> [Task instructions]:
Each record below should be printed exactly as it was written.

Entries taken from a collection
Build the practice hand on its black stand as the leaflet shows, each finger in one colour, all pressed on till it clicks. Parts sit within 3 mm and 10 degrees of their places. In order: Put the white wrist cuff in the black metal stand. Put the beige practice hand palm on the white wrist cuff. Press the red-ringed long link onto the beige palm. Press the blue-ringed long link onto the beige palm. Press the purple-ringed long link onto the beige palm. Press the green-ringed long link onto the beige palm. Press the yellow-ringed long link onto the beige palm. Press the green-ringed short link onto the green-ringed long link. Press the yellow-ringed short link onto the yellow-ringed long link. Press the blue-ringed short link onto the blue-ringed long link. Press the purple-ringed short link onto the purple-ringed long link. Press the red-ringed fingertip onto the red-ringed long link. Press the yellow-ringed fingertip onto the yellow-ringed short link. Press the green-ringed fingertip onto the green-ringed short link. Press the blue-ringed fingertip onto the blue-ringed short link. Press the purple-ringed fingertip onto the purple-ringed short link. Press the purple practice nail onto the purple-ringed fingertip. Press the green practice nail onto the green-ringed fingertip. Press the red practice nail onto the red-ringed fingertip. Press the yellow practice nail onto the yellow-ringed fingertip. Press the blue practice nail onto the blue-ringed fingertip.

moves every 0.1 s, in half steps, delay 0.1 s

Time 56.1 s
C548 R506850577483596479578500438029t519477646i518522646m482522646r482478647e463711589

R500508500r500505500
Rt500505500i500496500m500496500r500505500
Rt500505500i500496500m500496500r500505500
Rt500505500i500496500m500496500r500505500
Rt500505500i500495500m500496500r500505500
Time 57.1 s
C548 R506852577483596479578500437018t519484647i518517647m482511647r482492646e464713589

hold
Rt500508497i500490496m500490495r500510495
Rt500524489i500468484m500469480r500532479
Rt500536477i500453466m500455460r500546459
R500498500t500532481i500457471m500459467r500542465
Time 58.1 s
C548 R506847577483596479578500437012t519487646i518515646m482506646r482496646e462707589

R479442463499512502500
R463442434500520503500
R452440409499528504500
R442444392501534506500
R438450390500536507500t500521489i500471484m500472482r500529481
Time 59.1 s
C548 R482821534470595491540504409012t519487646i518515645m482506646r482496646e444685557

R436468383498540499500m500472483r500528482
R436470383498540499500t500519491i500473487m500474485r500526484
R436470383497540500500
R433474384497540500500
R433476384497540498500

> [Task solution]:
Build the practice hand on its black stand as the leaflet shows, each finger in one colour, all pressed on till it clicks. Parts sit within 3 mm and 10 degrees of their places. In order: Put the white wrist cuff in the black metal stand. Put the beige practice hand palm on the white wrist cuff. Press the red-ringed long link onto the beige palm. Press the blue-ringed long link onto the beige palm. Press the purple-ringed long link onto the beige palm. Press the green-ringed long link onto the beige palm. Press the yellow-ringed long link onto the beige palm. Press the green-ringed short link onto the green-ringed long link. Press the yellow-ringed short link onto the yellow-ringed long link. Press the blue-ringed short link onto the blue-ringed long link. Press the purple-ringed short link onto the purple-ringed long link. Press the red-ringed fingertip onto the red-ringed long link. Press the yellow-ringed fingertip onto the yellow-ringed short link. Press the green-ringed fingertip onto the green-ringed short link. Press the blue-ringed fingertip onto the blue-ringed short link. Press the purple-ringed fingertip onto the purple-ringed short link. Press the purple practice nail onto the purple-ringed fingertip. Press the green practice nail onto the green-ringed fingertip. Press the red practice nail onto the red-ringed fingertip. Press the yellow practice nail onto the yellow-ringed fingertip. Press the blue practice nail onto the blue-ringed fingertip.

moves every 0.1 s, in half steps, delay 0.1 s

Time 56.1 s
C548 R506850577483596479578500438029t519477646i518522646m482522646r482478647e463711589

R500508500r500505500
Rt500505500i500496500m500496500r500505500
Rt500505500i500496500m500496500r500505500
Rt500505500i500496500m500496500r500505500
Rt500505500i500495500m500496500r500505500
Time 57.1 s
C548 R506852577483596479578500437018t519484647i518517647m482511647r482492646e464713589

hold
Rt500508497i500490496m500490495r500510495
Rt500524489i500468484m500469480r500532479
Rt500536477i500453466m500455460r500546459
R500498500t500532481i500457471m500459467r500542465
Time 58.1 s
C548 R506847577483596479578500437012t519487646i518515646m482506646r482496646e462707589

R479442463499512502500
R463442434500520503500
R452440409499528504500
R442444392501534506500
R438450390500536507500t500521489i500471484m500472482r500529481
Time 59.1 s
C548 R482821534470595491540504409012t519487646i518515645m482506646r482496646e444685557

R436468383498540499500m500472483r500528482
R436470383498540499500t500519491i500473487m500474485r500526484
R436470383497540500500
R433474384497540500500
R433476384497540498500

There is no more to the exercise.